- The LFQA model learns to form answers from long-form content.
- It is available on platforms like Reddit, Wikipedia, and other social media platforms.
- Popular LFQA models still struggle to solve complex mathematical problems.
Introduction:
The work of long-form question answering (LFQA) involves the document retrieval relevant to a given question and using those documents to develop a paragraph-length answer for the question. According to a recent paper co-authored by the University of Massachusetts and Google, these machine learning models have been proposed for LFQA and have also posed a challenge for the researchers.
An LFQA system achieves a state of art performance within a popular data set. The researchers found that even with the best LFQA models, the models do not provide answers according to the document retrieval. Also, these models don’t demonstrate an understanding of the documents retrieved.
How does the machine learning model learn the language:
Massive language models which include Open AI GPT-3 and Google’s Gshard have learned to write human-like text by internalizing billions of examples from the open web. It uses sources like ebooks, Wikipedia, and social media platforms including Reddit to complete the sentences and form large paragraphs.

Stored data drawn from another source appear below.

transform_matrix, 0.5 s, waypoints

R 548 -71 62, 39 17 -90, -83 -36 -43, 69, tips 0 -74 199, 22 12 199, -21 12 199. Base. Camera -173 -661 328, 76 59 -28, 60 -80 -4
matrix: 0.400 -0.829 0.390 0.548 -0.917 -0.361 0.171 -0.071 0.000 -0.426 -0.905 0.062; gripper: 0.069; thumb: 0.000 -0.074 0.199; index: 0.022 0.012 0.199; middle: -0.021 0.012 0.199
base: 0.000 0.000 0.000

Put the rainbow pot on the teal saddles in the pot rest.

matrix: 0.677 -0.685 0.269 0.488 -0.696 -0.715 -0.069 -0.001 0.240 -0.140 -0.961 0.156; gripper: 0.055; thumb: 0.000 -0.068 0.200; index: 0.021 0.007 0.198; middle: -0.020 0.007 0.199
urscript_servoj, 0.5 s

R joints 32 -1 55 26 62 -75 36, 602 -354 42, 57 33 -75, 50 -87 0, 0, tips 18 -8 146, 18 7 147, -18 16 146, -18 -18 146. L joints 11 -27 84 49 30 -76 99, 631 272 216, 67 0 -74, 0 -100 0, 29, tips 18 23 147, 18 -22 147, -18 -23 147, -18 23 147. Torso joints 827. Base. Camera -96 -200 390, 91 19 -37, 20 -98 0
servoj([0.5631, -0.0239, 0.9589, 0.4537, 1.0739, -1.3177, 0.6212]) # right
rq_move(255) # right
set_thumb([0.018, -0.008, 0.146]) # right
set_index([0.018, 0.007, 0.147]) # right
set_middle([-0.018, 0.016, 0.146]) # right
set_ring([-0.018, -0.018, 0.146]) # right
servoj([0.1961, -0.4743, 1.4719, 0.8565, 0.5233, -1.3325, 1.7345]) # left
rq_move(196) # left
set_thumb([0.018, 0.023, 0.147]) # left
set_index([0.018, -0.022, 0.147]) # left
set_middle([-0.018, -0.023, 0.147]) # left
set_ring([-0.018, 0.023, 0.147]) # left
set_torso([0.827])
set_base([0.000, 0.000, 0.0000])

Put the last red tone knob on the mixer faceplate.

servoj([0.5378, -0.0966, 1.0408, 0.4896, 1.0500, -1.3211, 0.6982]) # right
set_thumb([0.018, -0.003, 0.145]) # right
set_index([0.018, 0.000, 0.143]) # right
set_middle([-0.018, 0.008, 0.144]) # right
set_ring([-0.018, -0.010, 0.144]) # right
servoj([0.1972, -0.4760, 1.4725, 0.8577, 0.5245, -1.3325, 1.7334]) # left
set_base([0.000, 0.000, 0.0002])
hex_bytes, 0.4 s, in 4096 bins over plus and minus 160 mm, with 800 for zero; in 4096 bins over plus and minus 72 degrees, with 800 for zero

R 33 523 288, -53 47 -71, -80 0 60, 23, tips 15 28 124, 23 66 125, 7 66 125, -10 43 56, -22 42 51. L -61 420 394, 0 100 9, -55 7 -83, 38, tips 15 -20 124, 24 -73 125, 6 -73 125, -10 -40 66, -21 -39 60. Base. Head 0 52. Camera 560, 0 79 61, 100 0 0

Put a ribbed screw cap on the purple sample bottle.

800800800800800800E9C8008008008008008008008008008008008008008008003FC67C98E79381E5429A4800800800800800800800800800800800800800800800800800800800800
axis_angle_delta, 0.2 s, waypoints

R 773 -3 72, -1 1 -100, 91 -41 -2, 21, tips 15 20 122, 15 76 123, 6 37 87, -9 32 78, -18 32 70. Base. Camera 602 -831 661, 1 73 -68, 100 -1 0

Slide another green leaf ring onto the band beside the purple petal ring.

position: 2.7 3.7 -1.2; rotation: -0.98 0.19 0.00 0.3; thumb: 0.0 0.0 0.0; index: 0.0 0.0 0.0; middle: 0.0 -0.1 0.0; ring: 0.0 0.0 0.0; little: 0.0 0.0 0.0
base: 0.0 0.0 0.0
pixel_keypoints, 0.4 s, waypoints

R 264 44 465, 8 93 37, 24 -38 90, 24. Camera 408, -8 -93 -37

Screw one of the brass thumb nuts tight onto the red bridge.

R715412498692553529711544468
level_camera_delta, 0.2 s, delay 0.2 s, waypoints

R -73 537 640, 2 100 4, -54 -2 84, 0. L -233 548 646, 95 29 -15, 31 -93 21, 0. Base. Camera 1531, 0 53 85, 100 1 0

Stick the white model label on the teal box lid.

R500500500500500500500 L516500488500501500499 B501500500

But research demonstrates the pitfall of such a training approach. The open-domain question answering model often simply memorizes the answers that they find in the data on which they are trained. Because of this language models can be prompted to display sensitive and private information if it is given certain words and phrases.
What does the research say?
In a recent study, the co-authors evaluated their LF QA models on ELI5. ELI5 is a python library that enables the developers to visualize and debug the machine learning models through a unified API. They saw a significant overlap between the data used to train and test the model and around 81% were given in the paraphrased form. This brought out the issues with the model along with ELI5.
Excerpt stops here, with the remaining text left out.